In general, it was found that annual rainfall trend over Sharjah City is continuously decreasing over time. The rate of decrease in annual rainfall has accelerated to approximately −9.3 mm per decade (data of 1977–2014) in contrast to −3.2 mm per decade (data of 1937–1976). Most demarcating was the drawdown annual trend during 1986–2014 period of about −24 mm/decade. This annual decline in rainfall was mainly driven by clear successive drops in winter rainfalls suggesting an overall risk on water availability which can potentially drop by over 20% from the annual mean if the trend decline persists. In monthly rainfall trend tests, while most months showed nonsignificant trend, the months of April and March indicated a significant decreasing trend of rainfall. This finding is important because Sharjah City receives most of its rainfall during this period. In other words, any significant change in March and April rainfall may lead to long-term change in annual trends. Furthermore, analysis of monthly precipitation showed clear propagation of peak monthly rainfall at a rate of approximately 1 month per 2 decades. This notable persistent long-term change in the occurrence of peak rainfalls calls for further in-depth analysis of potential climate change issues and risks over Sharjah City.

The 10-year moving average analysis highlights the fact that rainfall patterns are characterized by long periods of droughts which are intercepted by extreme heavy rainfall events of short interval of recurrence. Frequency analysis potentially indicates that the extreme rainfall patterns are worsening. Fast Fourier Transform analysis implies that under changing climate the periodicity of high rainfall events is shifting toward low frequency. This is confirmed by the recurring flash flood witnessed in recent decades.

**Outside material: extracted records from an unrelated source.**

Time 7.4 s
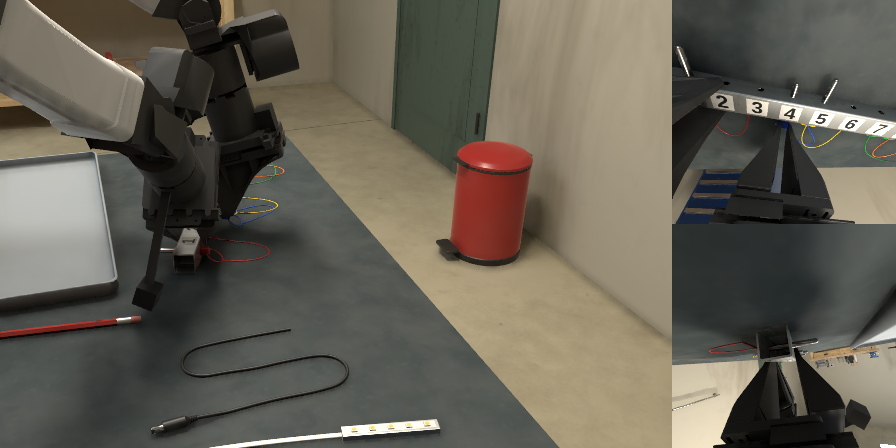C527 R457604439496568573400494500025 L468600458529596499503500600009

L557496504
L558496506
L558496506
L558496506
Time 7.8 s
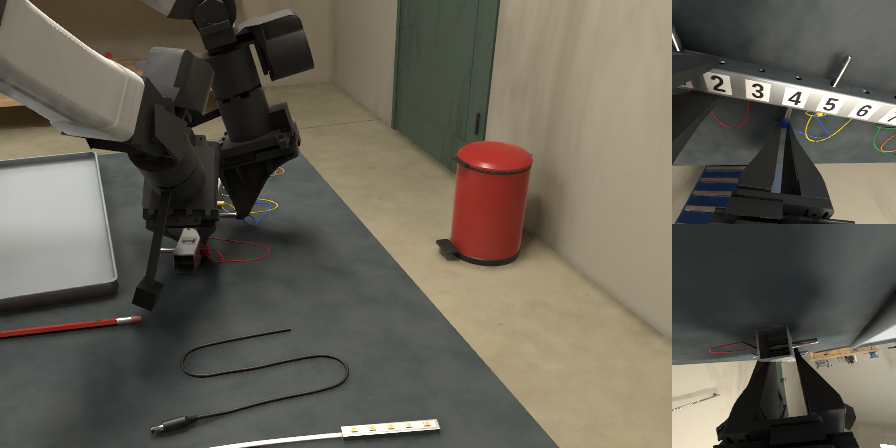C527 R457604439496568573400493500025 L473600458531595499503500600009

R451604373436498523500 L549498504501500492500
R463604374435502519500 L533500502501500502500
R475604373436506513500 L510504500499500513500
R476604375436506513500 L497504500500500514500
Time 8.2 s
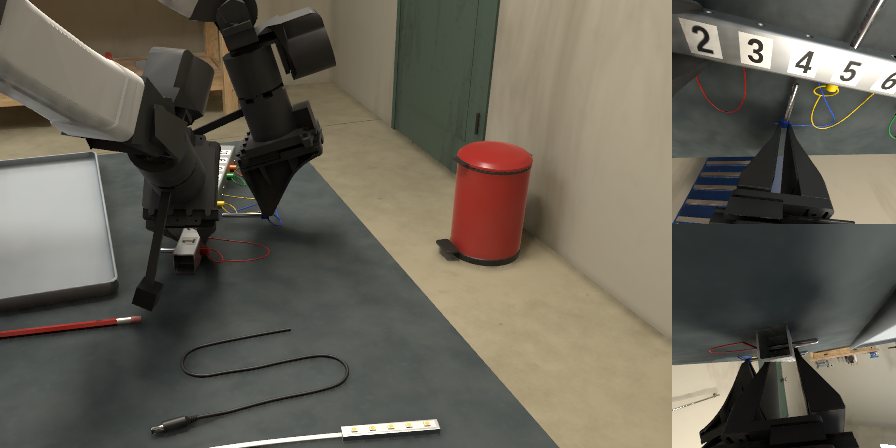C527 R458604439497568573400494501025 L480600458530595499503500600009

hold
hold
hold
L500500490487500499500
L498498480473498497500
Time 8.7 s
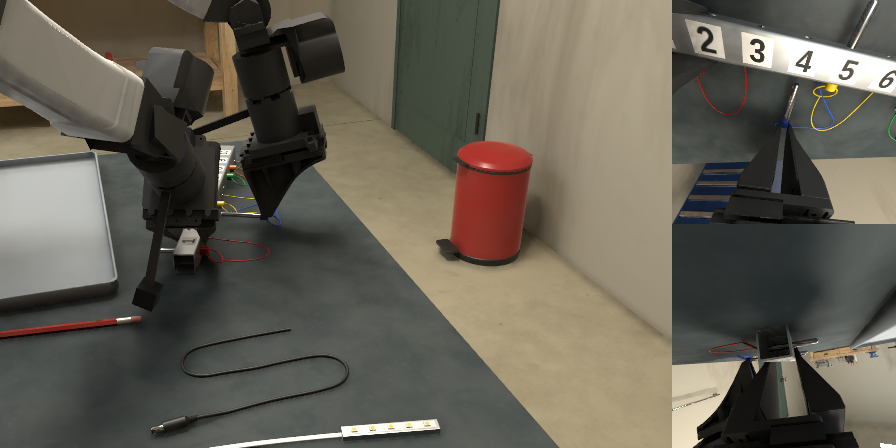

To sum up, analysis of long-term rainfall at Sharjah City shows a decreasing trend in rainfall and, in the light of present evidence, water resources preparedness, development, and management strategies under changing climate are recommended as a way forward for sustainability. Flood risk management must be also conceived as an integrated part of the strategic plans of the Emirate of Sharjah for climate changes adaptation and mitigation. Further, investigations and more comprehensive analysis of the impact of climate change in UAE using wider spectrum of temporal and spatial climatic data are strongly recommended.

Competing Interests

The authors declare that there are no competing interests regarding the publication of this paper.

Acknowledgments

The authors gratefully acknowledge funding support provided through the Sustainable Civil Infrastructure Systems (SCIS) Research Group and the Research Institute for Science and Engineering (RISE) of the University of Sharjah. The authors deeply appreciate the support of the Sharjah Aviation Authority and all its members at the Meteorologic Office for providing the valuable data and support that made this study possible.